How We Know What Isn't So

Feeling Deceived by the Chiefs, Eagles, and (for some reason) Vikings

Invincible Became Vulnerable

Despite being Superman on the field, Mahomes appears the everyman off it. From his curly hair, dadbod, and Kermit the Frog voice, he looks nothing like an average QB let alone an all-time great….which could also be said about Sunday’s performance. 

For the second time, Mahomes has been embarrassed on football’s highest stage. Once is a fluke, but twice is a connection. 

His first Super Bowl loss (aka the COVID Championship) felt like an aberration.
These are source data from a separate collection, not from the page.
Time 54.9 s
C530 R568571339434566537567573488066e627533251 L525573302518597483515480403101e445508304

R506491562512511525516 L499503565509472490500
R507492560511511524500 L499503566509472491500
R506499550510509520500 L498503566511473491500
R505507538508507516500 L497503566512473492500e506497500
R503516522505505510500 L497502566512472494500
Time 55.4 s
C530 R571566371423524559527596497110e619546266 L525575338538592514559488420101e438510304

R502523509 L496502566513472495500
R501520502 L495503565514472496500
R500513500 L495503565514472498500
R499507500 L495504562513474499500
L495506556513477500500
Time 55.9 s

He had won his first Lombardi in the previous season and would contribute two more after, opening a dialogue about a dynasty.  

His 31-9 loss was also under the radar, hiding behind pro-Tampa Bay narratives. 
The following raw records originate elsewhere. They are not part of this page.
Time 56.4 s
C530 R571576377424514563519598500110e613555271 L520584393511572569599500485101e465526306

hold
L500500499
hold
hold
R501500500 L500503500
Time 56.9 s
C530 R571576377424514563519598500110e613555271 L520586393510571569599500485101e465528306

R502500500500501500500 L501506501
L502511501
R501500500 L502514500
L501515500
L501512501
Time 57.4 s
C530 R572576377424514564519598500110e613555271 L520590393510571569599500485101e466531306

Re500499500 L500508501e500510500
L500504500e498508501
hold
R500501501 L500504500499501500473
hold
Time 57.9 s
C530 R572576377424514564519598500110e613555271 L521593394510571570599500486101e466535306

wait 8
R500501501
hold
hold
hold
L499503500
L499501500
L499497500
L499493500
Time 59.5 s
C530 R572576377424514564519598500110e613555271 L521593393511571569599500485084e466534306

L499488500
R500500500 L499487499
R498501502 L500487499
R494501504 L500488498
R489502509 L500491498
Mahomes congratulating Brady after Super Bowl LV

Leading up to the game, fans highlighted the Buccaneers’ becoming the first team to play the Super Bowl in their home stadium and the media was captivated by Tom Brady’s ascension into divinity. Eight months prior, Belichick had thrown him off the pirate shop, and here he was leading his new team to a title in his first season.

Once Tampa Bay had completed their Super Bowl triumph, Brady now claimed more Super Bowl titles than any individual franchise. 
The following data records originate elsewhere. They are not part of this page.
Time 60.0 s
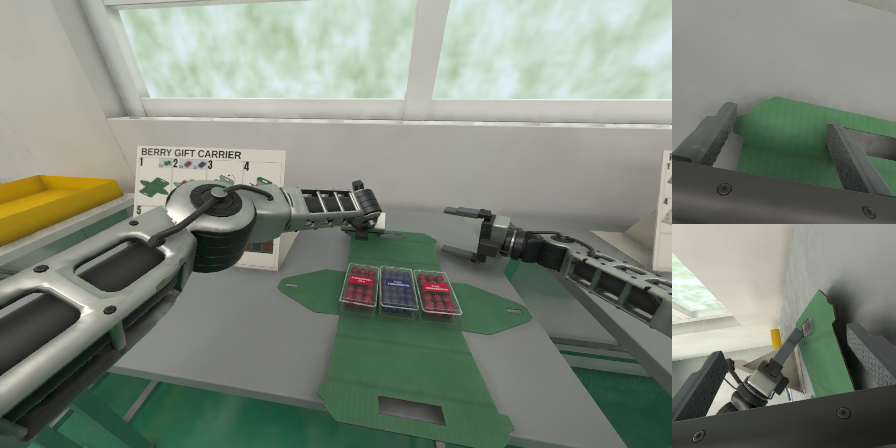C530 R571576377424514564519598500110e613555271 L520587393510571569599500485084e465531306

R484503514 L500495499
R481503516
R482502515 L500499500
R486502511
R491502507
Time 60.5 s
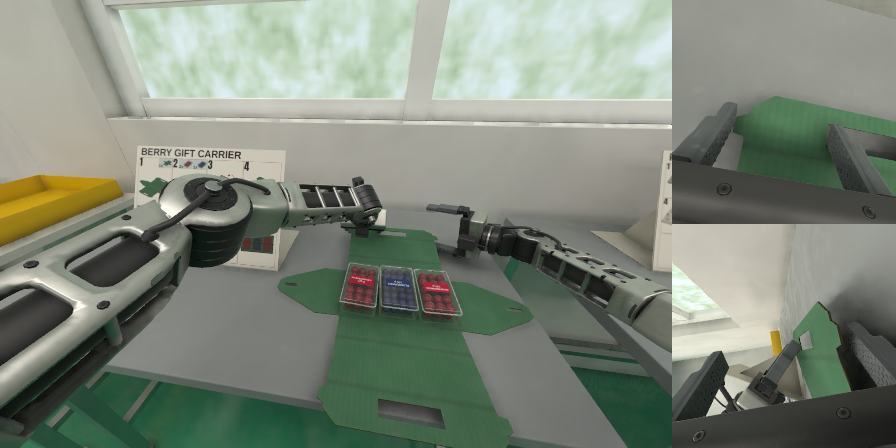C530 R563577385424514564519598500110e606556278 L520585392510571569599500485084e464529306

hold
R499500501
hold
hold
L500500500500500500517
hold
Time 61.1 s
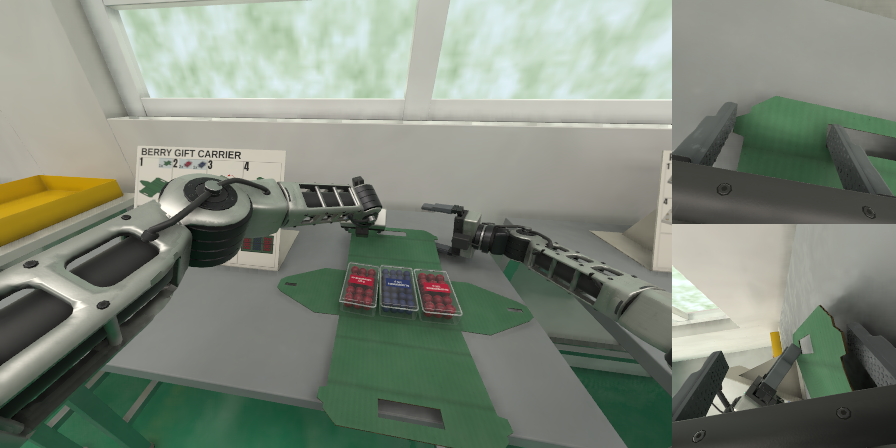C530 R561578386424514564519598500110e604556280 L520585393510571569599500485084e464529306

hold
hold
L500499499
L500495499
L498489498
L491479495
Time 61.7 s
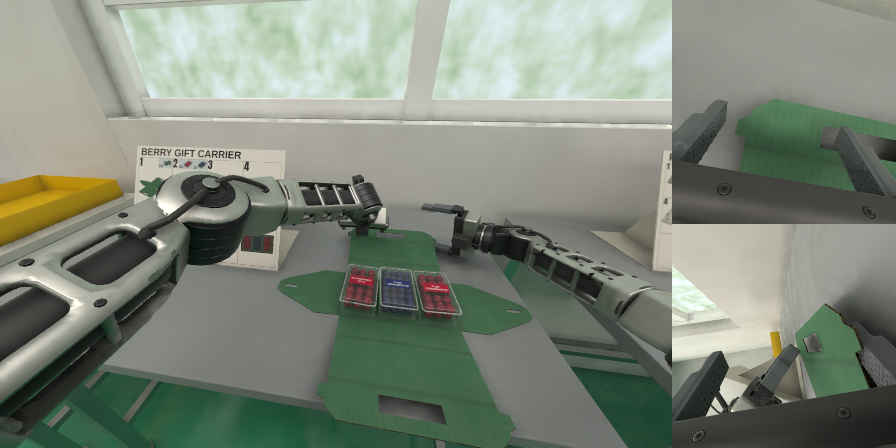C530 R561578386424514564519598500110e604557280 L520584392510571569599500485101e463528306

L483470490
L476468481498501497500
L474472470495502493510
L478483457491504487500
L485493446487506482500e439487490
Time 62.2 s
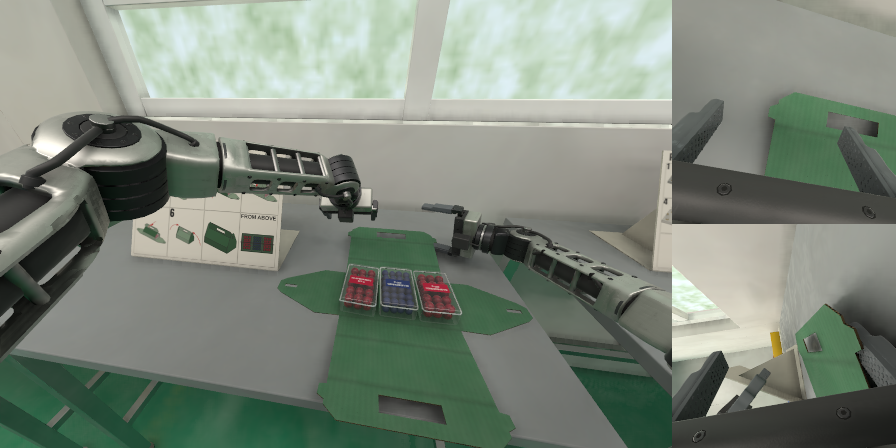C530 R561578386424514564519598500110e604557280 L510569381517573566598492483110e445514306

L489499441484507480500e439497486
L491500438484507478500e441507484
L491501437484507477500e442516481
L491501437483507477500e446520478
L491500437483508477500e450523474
Mahomes’ deplorable statline (26-49, 0 TD, 2 INT, 3 SK) was overshadowed by Brady’s contributions and became merely an afterthought on a stellar resume.

However, this past Sunday’s performance - an abominable no-show by Mahomes and co. changed his legacy.

In Mahomes’ two Super Bowl losses, his team hasn’t even sniffed a competitive fourth quarter with both game scores - differentials of 22 and 18 points - appearing closer than the actual gameplay would indicate. At least in Brady’s three Super Bowl losses, he kept his team competitive down to the wire, as each was a one score game with last-gasp Hail Mary attempts.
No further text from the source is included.